The yield on whole mortgages is also attractive compared to other parts of the credit market.
“Using RAMHA as an example, it’s offering a yield premium of 3% compared to the 1-month bank bill swap rate, 2.5% premium on government bond yields, 100-150bps premium on investment grade credit spreads and tier one hybrid spreads,” Frearson says.
Institutional-grade investment for yield hunters
High investor confidence and positive market conditions have facilitated the growth in the universe of asset-backed credit LITs and credit notes. One such note is RAMHA, which provides investors with direct access to Australian mortgage credit exposure, which is typically only available to institutional investors.
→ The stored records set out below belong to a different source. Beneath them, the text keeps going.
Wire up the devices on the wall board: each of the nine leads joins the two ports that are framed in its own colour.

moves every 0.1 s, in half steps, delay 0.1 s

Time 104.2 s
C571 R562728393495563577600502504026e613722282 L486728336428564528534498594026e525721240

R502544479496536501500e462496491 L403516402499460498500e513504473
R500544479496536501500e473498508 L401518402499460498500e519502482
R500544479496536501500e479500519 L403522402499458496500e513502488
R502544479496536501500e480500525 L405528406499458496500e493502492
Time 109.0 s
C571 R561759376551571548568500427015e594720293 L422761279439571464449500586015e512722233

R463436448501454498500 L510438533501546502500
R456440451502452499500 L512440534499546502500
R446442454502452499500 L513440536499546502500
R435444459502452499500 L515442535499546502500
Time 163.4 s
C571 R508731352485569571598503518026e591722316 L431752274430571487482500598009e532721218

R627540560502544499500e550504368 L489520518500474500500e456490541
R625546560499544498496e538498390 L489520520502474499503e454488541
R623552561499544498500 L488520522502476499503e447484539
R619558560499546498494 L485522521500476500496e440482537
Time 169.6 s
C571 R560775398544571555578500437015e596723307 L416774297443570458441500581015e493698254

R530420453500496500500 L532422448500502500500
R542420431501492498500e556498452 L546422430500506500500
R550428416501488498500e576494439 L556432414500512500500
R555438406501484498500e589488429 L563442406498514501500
"RAMHA is structured as a senior note secured note offering monthly income with added protection in the form of RAM’s first-loss contribution and conservative credit policies used in the assessment of the underlying mortgages," Frearson says.
This portfolio has been externally assessed by Moody's to be in the A range. This is the first listed note to come to market that has had its implied credit risk independently assessed rather than marketing its own homework, making RAMHA a true investment-grade fixed income replacement for investors. It is notable as the first senior secured offering of this type – other peers have focused on subordinated debt notes which have also been popular with investors.
RAM is providing $10m “first-loss” subordinated capital, which means that RAM takes on initial losses before other investors would be affected. In terms of the conservative credit policies, all the underlying mortgages are issued by RAM’s wholly owned non-bank lender, Brighten, and are tightly controlled.
The average LVR of the pool is around 65%, meaning 35% equity as a measure of protection to investors, in addition to the subordinated capital in the structure. This tight mandate also protects investors as it means there is no potential for development loans, corporate debt, fund leverage or offshore investments.
All the underlying mortgages are “first registered mortgages” – that is, the primary loan on the property, not a second mortgage and meaning that these loans have top priority for repayment in a default.
Frearson notes that over Brighten’s track record, “there’s never been a loss and arrears have been lower than industry peers over the last eight years which is testament to the investment-grade quality of the underlying pool and the conservative assessment processes”.
Brighten has also built out three public RMBS programmes supported by over 35 institutional investors, which are drawn from Australia, UK, Europe, Asia and the US. To date, it has raised over $4.3 billion from those institutional investors via eight RMBS deals. This is important to investors because it highlights RAM Group’s track record as a repeat issuer in mortgage-backed debt capital markets with warehouse funding capacity to call bonds at step-up dates.
How investors should approach income-generating credit
Frearson expects demand to continue in this space and explains that the structure with a focus on capital protection, monthly income and legal maturity is suitable for a range of investors, including retirees.
An investment like RAMHA would typically sit in the income section of a diversified portfolio, though investors should be careful to do their due diligence on all asset-backed investments – quality matters.
As Frearson says, and this can apply to any investment – high yield or otherwise, “there can be big differences in underlying assets and therefore, the risks investors are exposed to.
"Quality matters, knowing what you are invested in and the risks, where the relative value sits and the track record of the manager in the space you are looking at, such as loans, can make a big difference to the investment and what it means for your portfolio.”
With markets at record highs and uncertainty always at play, it’s a timely reminder of the importance of fundamentals and careful portfolio management.